Date: 2012-02-17 02:39 pm (UTC)
From: [identity profile] lblanchard.livejournal.com
And this book is called Wolf Hall, yes?

We Ricardians have always known More was a bit of a creep. And his role in the cover-up of the Richard Hunne affair is utterly appalling.

Date: 2012-02-17 03:08 pm (UTC)
From: [identity profile] poliphilo.livejournal.com
Yes. I'm not entirely sure why it's called that. Wolf Hall is the home of the Seymours and we've not even been there yet. Jane Seymour hovers at the edge of the story- a pale, mousy girl, shrewder than she seems.

Date: 2012-02-17 03:53 pm (UTC)
sovay: (I Claudius)
From: [personal profile] sovay
I like books that overturn orthodoxies.

It's the first book of hers I've read: I think it must have been written very deliberately against A Man for All Seasons. I really liked it.

Date: 2012-02-17 03:59 pm (UTC)
From: [identity profile] poliphilo.livejournal.com
Now I want to go back and read some of her earlier books. There's one about a spirit medium that particularly tempts me.

Date: 2012-02-17 04:11 pm (UTC)
sovay: (I Claudius)
From: [personal profile] sovay
There's one about a spirit medium that particularly tempts me.

I've been told to read A Place of Greater Safety, about the French Revolution.
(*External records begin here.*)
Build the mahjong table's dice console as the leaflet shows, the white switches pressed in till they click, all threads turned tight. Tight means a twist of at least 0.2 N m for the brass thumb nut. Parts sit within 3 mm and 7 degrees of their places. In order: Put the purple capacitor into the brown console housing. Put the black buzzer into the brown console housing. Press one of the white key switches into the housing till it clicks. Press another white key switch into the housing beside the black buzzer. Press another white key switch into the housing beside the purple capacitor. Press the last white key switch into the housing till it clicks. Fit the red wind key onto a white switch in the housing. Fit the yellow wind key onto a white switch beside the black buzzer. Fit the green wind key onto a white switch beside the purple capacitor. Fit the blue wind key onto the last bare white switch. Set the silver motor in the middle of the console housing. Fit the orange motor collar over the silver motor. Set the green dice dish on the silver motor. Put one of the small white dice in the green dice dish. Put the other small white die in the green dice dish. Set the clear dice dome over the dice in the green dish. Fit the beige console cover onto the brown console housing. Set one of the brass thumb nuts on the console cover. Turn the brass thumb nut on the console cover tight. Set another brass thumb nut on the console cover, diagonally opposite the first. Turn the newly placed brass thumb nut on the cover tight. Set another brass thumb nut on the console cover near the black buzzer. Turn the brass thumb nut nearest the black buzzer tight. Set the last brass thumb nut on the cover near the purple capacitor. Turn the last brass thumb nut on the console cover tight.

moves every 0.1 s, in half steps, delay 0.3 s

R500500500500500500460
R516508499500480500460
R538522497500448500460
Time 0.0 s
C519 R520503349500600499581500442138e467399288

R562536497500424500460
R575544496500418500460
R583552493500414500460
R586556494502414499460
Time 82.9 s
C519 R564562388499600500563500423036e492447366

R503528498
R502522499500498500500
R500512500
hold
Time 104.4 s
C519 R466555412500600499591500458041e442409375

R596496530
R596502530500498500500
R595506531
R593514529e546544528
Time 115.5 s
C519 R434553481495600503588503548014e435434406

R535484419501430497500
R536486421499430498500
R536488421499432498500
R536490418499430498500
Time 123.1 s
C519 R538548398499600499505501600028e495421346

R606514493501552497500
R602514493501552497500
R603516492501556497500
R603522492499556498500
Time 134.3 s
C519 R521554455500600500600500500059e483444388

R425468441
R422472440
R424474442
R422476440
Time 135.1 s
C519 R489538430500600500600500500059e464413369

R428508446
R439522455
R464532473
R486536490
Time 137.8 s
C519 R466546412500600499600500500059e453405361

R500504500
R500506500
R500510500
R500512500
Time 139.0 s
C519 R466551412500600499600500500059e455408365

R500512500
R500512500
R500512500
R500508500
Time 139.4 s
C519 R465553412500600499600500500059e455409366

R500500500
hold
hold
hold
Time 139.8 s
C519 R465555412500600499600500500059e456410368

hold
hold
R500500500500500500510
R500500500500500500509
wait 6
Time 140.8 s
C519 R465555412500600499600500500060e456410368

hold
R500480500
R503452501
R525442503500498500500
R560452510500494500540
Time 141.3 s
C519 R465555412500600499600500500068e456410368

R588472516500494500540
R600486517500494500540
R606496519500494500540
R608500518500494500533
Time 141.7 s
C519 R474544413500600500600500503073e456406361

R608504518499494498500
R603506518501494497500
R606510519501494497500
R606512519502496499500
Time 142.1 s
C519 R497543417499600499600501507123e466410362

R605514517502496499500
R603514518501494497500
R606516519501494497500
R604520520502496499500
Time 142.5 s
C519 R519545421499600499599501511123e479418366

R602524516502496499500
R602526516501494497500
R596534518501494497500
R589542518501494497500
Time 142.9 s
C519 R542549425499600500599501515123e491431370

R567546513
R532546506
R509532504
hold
Date: 2012-03-04 03:17 pm (UTC)
From: [identity profile] endlessrarities.livejournal.com
A Place of Greater Safety is quite brilliant. The thing I love about Mantel's writing is how history is just a bunch of stuff that happens, somehow. So many times, historical fiction unfolds like a costume drama where the characters are marionettes marching along to a pre-determined plot line. Mantel's historical fiction (like APOGS and Wolf Hall) has a bunch of folk trying to do what's best for themselves and the world around them, and viola! suddenly history is made. It's a refreshing change, and I wish I could write like that:-(

Date: 2012-03-04 03:18 pm (UTC)
From: [identity profile] endlessrarities.livejournal.com
I certainly can't find the same loathing for TC that I had formerly now I've read Wolf Hall. But when's she going to be publishing the sequel? And will we have to wait another aeon for the paperback version to be released???